SWR2 Wort zum Tag

SWR2 Wort zum Tag

Ich mache einen Novemberspaziergang an der Donau entlang. Nach einigen Kilometern bin ich auf einer Brücke angekommen und schaue lange ins klare, ruhige Wasser. Und während ich mich ans Geländer lehne versinken meine Gedanken irgendwo da unten.

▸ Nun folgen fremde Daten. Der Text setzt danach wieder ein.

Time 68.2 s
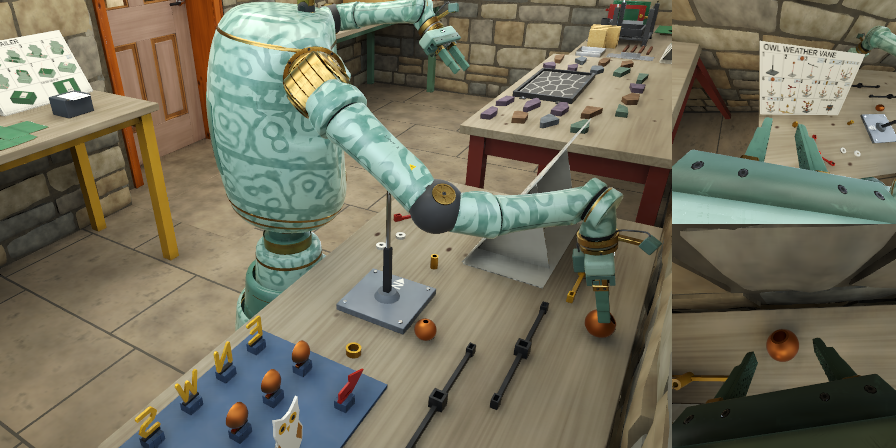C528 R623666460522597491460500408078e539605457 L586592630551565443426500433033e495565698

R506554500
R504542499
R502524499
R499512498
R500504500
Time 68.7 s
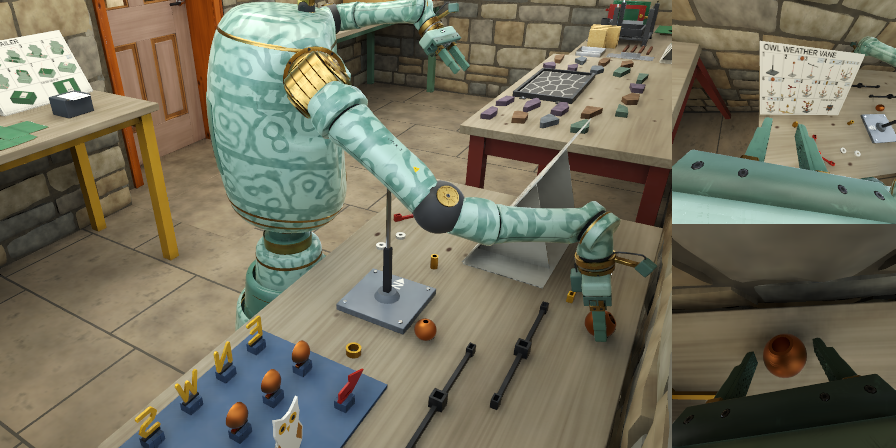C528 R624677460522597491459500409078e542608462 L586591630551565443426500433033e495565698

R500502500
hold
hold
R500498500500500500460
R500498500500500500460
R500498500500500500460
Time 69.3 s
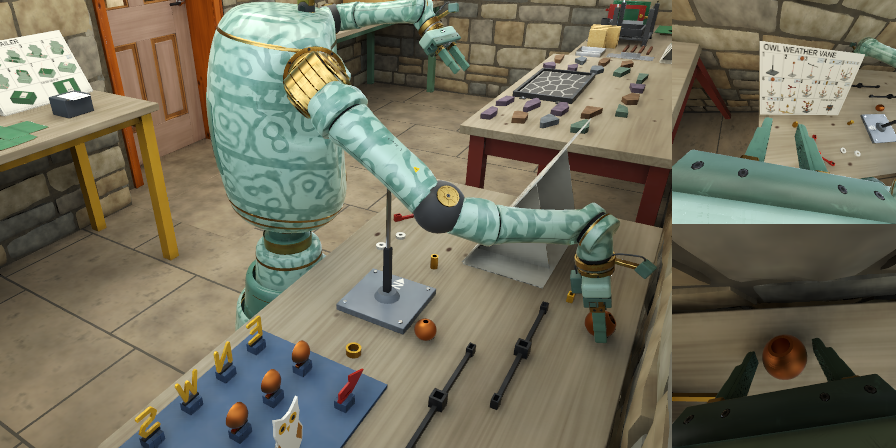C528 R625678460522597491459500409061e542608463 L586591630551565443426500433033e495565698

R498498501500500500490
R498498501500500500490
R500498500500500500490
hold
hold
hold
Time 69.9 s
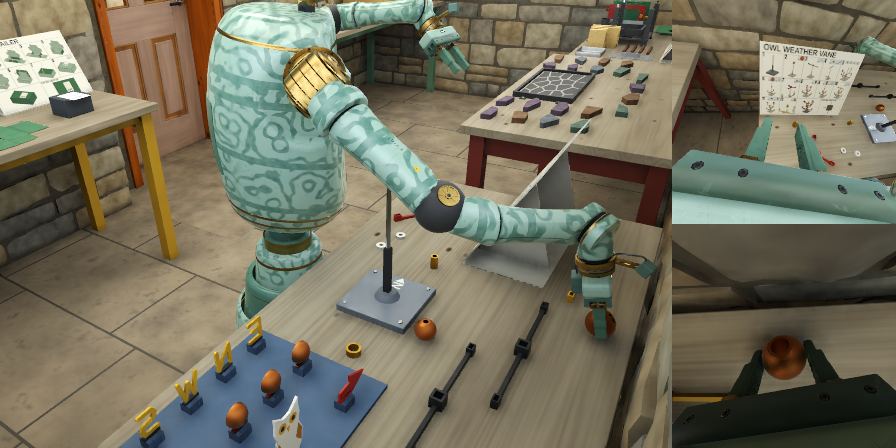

Ich nehme ganz unterschiedliche Ebenen wahr: Ganz unten auf dem Flussgrund liegen bemooste Steine. Darüber fließt träge das Wasser der Donau. Wenn oben drauf keine welken Blätter schwimmen würden, könnte man meinen, dass es still steht. Und dann noch eine Ebene: die Luft zwischen der Wasseroberfläche und mir - ein Schwarm kleiner Mücken schwirrt dort in der Herbstsonne.

Und dann höre ich noch genau hin – noch eine Ebene. Es zwitschert ein Vogel, irgendwo gluckert Wasser und ein LKW donnert vorbei, oben auf der Straße. Von wo nach wo er wohl unterwegs ist? Ob da jemand auf den Fahrer wartet? Wie geht es ihm gerade? Der Fernfahrer streift für kurze Zeit meine Wirklichkeit, dann verhallt das Dröhnen.

Auch meinen Körper nehme ich wahr: Die Sonne wärmt mich angenehm von vorne, aber von hinten zieht die Novemberkälte den Rücken hoch.

Und dann entdecke ich eine weitere Ebene. Im Wasser der Donau spiegelt sich der blaue Himmel. Es wäre mir wahrscheinlich gar nicht aufgefallen, aber ein Flugzeug hat hoch oben zwei Kondensstreifen hinter sich her gemalt. Die mischen sich jetzt in das Bild von den bemoosten Steinen am Grund, vom klaren Wasser mit den bunten Blättern drauf. Jetzt, wo ich das Spiegelbild einmal entdeckt habe, lässt es mich nicht mehr los. Ich muss dauernd hinsehen.

Ich denke über die verschiedenen Ebenen nach. Bei mir gibt es eine berufliche und eine private. Es gibt aber auch eine körperliche und eine seelische, dazu meine Gefühlswelt. Und die kreuzen sich auch noch ständig mit den Welten anderer Menschen. Um meinen Zustand zu beschreiben, muss ich all das in Betracht ziehen. Erfüllt mich mein Beruf? Habe ich genügend Freizeit oder bin ich müde und ausgepowert? Was tut mir gut, welche Themen interessieren mich? Und wie komme ich mit den Menschen um mich herum klar?

Ich bin überzeugt, dass über diesen vielen Wirklichkeiten noch eine weitere Ebene schwebt. Vielleicht so wie der Himmel, der sich im Donauwasser spiegelt. Diese Ebene kann ich oft nur schemenhaft und indirekt wahrnehmen, aber sie ist da, wie eingewoben in meine Welt.